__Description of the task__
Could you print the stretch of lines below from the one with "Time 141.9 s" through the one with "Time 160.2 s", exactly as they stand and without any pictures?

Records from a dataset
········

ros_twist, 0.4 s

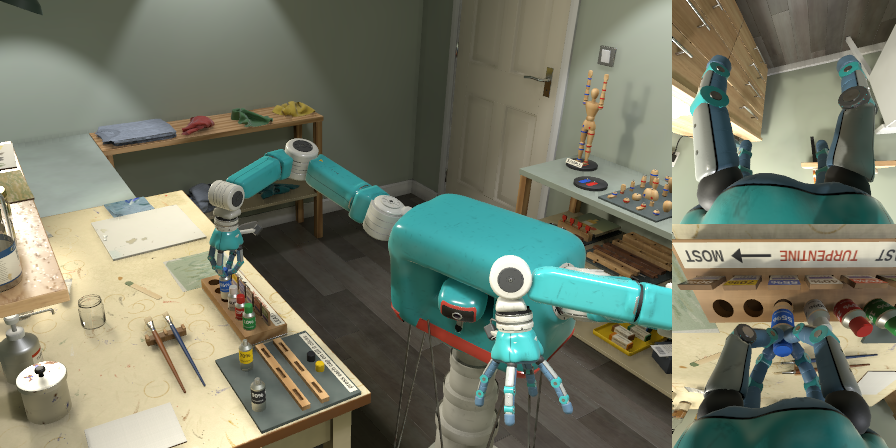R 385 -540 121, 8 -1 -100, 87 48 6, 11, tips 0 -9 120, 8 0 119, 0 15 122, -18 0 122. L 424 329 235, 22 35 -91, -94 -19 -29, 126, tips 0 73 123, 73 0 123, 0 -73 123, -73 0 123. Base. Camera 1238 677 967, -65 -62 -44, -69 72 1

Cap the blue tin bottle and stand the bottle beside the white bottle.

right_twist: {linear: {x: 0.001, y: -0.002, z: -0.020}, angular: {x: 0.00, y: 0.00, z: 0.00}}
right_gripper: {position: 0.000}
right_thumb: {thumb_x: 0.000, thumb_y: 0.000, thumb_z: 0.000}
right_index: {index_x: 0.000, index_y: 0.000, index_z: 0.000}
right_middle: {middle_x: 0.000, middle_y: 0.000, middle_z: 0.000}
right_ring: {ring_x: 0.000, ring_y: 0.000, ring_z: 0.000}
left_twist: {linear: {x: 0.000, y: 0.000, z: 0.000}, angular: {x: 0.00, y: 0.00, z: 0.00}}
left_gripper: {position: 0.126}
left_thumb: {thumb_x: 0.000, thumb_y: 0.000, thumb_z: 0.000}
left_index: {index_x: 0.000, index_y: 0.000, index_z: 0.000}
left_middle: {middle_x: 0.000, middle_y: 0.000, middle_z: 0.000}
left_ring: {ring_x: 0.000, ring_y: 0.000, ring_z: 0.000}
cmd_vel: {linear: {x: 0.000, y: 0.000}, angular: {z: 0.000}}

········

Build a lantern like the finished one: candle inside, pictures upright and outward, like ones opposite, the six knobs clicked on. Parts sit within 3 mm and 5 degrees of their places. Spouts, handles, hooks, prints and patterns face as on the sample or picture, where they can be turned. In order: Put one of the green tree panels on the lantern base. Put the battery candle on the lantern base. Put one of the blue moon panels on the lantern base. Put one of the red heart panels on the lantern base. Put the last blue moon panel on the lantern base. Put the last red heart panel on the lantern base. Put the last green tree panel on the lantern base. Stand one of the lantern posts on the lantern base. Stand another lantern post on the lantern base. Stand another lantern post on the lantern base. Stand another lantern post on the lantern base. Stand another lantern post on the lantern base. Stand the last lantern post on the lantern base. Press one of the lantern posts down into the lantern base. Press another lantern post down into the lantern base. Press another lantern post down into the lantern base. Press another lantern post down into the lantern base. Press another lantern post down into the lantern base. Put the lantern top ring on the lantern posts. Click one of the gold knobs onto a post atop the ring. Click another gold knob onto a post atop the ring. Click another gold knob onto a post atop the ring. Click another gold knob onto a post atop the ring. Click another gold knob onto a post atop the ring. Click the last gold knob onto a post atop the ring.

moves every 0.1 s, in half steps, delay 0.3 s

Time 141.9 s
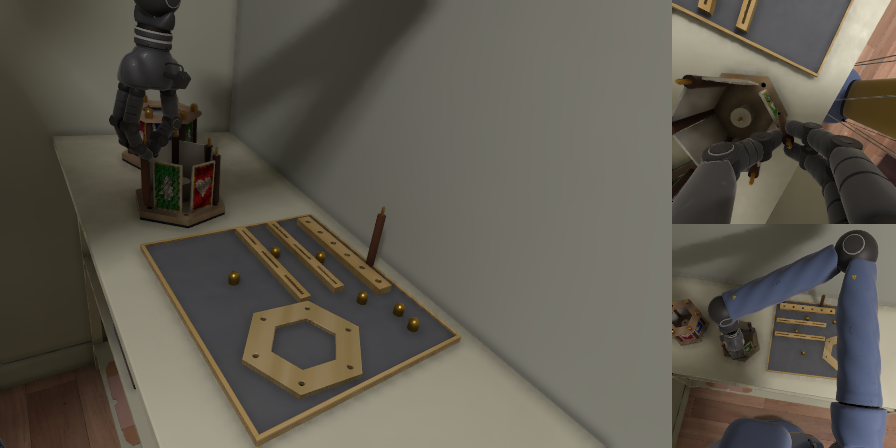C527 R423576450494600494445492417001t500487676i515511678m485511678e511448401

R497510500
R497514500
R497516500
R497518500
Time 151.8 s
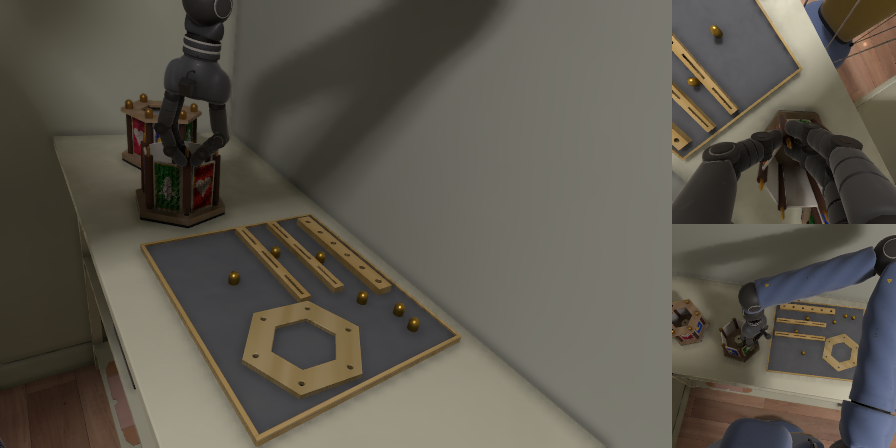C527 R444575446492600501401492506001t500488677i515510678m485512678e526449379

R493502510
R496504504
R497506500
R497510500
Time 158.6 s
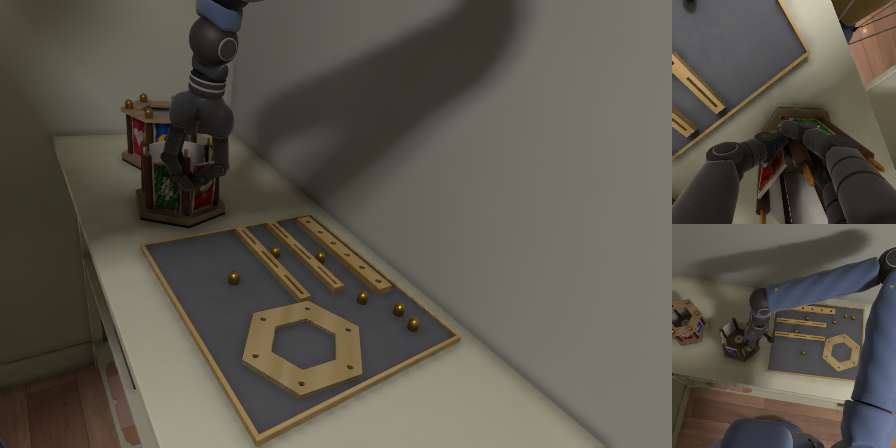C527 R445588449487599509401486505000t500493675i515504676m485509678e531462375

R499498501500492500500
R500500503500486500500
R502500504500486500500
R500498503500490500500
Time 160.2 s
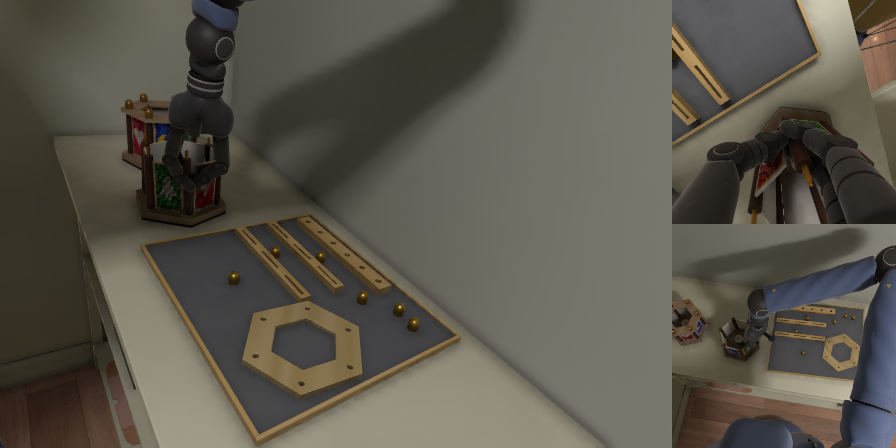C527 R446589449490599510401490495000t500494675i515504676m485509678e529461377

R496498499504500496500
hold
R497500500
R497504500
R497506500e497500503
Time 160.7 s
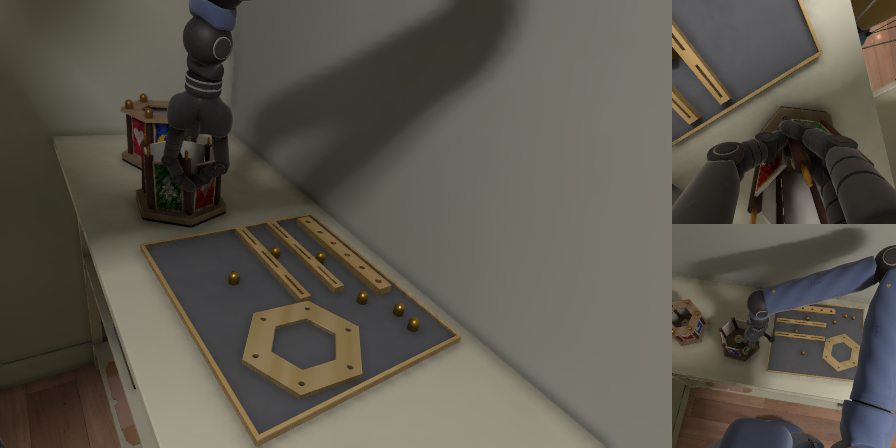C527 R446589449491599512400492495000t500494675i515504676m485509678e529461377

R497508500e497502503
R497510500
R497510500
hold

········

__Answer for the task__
Time 141.9 s
C527 R423576450494600494445492417001t500487676i515511678m485511678e511448401

R497510500
R497514500
R497516500
R497518500
Time 151.8 s
C527 R444575446492600501401492506001t500488677i515510678m485512678e526449379

R493502510
R496504504
R497506500
R497510500
Time 158.6 s
C527 R445588449487599509401486505000t500493675i515504676m485509678e531462375

R499498501500492500500
R500500503500486500500
R502500504500486500500
R500498503500490500500
Time 160.2 s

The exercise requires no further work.